While the database is in recovery, attempts to bring the database online via a RESTORE command like this will fail:

RESTORE DATABASE CrashTestDummy WITH RECOVERY;

SQL Server is already attempting to do this. The RESTORE...WITH RECOVERY; will simply put the database through the exact same steps in order to bring the database online in a consistent manner.

Be patient

The right thing to do is just be patient. This part of the message from the error log is the one that you should pay attention to:

No user action is required

Note, too, that the time remaining is an estimate. In my experience, it is wildly inaccurate. Sometimes the time remaining will grow larger, rather than reducing. Sometimes it will report a very long completion time, and suddenly complete very fast. Its just an estimate.

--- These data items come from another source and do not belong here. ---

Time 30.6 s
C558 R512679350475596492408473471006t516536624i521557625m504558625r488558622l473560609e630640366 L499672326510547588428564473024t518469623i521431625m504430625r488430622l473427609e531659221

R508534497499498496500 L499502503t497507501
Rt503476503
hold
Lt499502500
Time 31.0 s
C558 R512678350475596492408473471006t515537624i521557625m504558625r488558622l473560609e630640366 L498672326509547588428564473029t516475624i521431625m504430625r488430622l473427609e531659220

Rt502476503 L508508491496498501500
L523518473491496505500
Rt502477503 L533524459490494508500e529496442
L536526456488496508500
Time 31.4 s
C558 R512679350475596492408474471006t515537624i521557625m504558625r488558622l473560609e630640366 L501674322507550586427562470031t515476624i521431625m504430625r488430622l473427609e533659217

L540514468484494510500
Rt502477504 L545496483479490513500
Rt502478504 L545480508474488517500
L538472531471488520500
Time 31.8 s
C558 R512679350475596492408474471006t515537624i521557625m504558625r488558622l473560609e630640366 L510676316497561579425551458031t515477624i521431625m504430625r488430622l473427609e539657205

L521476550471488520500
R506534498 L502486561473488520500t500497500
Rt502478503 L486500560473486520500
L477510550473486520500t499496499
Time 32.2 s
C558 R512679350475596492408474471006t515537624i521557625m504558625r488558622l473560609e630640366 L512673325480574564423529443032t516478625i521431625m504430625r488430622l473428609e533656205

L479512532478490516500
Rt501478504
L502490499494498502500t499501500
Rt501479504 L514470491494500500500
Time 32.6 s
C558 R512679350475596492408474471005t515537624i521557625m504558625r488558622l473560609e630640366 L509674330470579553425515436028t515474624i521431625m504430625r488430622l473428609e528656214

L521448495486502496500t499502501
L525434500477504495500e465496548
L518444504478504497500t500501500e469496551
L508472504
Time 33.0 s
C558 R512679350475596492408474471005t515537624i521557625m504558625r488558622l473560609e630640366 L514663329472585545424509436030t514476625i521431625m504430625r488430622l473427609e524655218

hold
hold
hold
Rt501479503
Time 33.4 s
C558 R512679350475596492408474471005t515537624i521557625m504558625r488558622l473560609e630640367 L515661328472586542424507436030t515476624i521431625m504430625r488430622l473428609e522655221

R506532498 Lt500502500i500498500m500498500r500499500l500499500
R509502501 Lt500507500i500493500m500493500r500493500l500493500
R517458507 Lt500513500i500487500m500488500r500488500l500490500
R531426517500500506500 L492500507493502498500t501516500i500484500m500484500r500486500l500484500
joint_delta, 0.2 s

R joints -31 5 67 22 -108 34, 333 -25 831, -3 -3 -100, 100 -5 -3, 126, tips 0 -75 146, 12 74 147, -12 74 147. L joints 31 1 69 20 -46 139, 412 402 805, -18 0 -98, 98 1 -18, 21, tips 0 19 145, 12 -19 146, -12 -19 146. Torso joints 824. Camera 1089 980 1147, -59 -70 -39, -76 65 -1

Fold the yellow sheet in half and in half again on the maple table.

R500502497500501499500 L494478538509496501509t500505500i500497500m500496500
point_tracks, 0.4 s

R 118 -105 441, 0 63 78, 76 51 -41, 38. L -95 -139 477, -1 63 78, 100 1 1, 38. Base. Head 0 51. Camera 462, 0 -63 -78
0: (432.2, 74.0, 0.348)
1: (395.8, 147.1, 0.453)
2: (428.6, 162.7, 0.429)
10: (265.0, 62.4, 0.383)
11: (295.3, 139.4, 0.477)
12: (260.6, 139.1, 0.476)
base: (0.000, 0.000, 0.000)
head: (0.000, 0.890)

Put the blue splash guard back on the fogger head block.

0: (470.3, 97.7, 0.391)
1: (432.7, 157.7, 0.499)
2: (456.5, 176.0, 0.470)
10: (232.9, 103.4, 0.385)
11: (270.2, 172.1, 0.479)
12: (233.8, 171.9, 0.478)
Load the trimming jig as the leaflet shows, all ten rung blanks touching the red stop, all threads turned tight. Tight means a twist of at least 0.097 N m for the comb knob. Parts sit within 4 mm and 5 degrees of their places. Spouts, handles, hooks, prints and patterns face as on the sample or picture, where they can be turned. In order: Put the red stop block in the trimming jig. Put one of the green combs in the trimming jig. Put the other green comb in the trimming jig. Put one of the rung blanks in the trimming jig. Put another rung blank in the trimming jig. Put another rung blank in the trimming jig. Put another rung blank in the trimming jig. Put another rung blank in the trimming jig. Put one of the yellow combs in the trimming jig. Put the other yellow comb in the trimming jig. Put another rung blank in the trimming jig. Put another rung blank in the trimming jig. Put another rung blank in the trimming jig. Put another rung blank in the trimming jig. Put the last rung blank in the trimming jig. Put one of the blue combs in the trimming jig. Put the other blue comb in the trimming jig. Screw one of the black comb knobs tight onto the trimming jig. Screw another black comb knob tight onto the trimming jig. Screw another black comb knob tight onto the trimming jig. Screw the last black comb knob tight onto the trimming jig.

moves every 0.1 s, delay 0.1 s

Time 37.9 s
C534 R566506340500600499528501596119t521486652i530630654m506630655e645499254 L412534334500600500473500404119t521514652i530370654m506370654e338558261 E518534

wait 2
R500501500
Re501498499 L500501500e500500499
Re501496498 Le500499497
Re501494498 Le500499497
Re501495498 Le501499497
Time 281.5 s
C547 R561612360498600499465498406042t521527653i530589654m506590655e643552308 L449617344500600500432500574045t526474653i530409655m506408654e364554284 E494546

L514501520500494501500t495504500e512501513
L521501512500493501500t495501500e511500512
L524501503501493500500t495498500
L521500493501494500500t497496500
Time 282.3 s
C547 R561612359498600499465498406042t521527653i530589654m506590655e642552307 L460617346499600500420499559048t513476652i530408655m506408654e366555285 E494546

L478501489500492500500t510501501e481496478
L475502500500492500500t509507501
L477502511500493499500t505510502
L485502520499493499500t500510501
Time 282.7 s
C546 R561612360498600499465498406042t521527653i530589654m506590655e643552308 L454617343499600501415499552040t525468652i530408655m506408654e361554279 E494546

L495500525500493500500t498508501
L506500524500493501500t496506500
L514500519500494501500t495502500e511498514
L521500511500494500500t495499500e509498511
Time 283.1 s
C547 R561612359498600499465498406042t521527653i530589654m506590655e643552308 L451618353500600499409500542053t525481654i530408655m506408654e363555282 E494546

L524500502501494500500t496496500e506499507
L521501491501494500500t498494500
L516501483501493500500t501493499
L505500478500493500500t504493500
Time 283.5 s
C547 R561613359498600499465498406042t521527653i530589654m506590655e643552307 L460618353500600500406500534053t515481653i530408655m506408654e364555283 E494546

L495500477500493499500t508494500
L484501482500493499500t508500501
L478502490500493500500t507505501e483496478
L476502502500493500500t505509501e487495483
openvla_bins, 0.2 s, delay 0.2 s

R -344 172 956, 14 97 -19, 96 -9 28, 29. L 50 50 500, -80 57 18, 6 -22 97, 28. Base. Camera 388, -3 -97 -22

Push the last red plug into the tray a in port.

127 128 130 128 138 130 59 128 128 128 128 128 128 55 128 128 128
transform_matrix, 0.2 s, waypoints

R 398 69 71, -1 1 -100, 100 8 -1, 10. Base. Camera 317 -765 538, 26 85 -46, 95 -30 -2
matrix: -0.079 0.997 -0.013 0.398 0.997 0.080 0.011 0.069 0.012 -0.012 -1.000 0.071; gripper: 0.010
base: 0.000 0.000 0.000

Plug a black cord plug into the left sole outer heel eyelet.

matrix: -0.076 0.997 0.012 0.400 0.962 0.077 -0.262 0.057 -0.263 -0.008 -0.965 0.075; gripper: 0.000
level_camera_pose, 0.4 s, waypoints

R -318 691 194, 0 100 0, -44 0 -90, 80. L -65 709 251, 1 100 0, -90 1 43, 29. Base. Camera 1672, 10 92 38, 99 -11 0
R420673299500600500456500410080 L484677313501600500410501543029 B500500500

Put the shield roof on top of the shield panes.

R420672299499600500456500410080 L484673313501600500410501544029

Can you just “throw away” your transaction log and start fresh?

I advise against it. I would suggest you never, ever do this with a production database. There is a procedure to attach a database without a transaction log, and ask SQL Server to ATTACH_REBUILD_LOG. I won’t detail all the steps, but the “punchline” for that procedure is to do this:

Running this on a crashed database may result in this error:

The log cannot be rebuilt because there were open transactions/users when the database was shutdown, no checkpoint occurred to the database, or the database was read-only.
This error could occur if the transaction log file was manually deleted or lost due to a hardware or environment failure.
Msg 1813, Level 16, State 2, Line 5
Could not open new database 'CrashTestDummy'. CREATE DATABASE is aborted.

In which case, you’re stuck. You should have been patient to begin with, and just let it recover.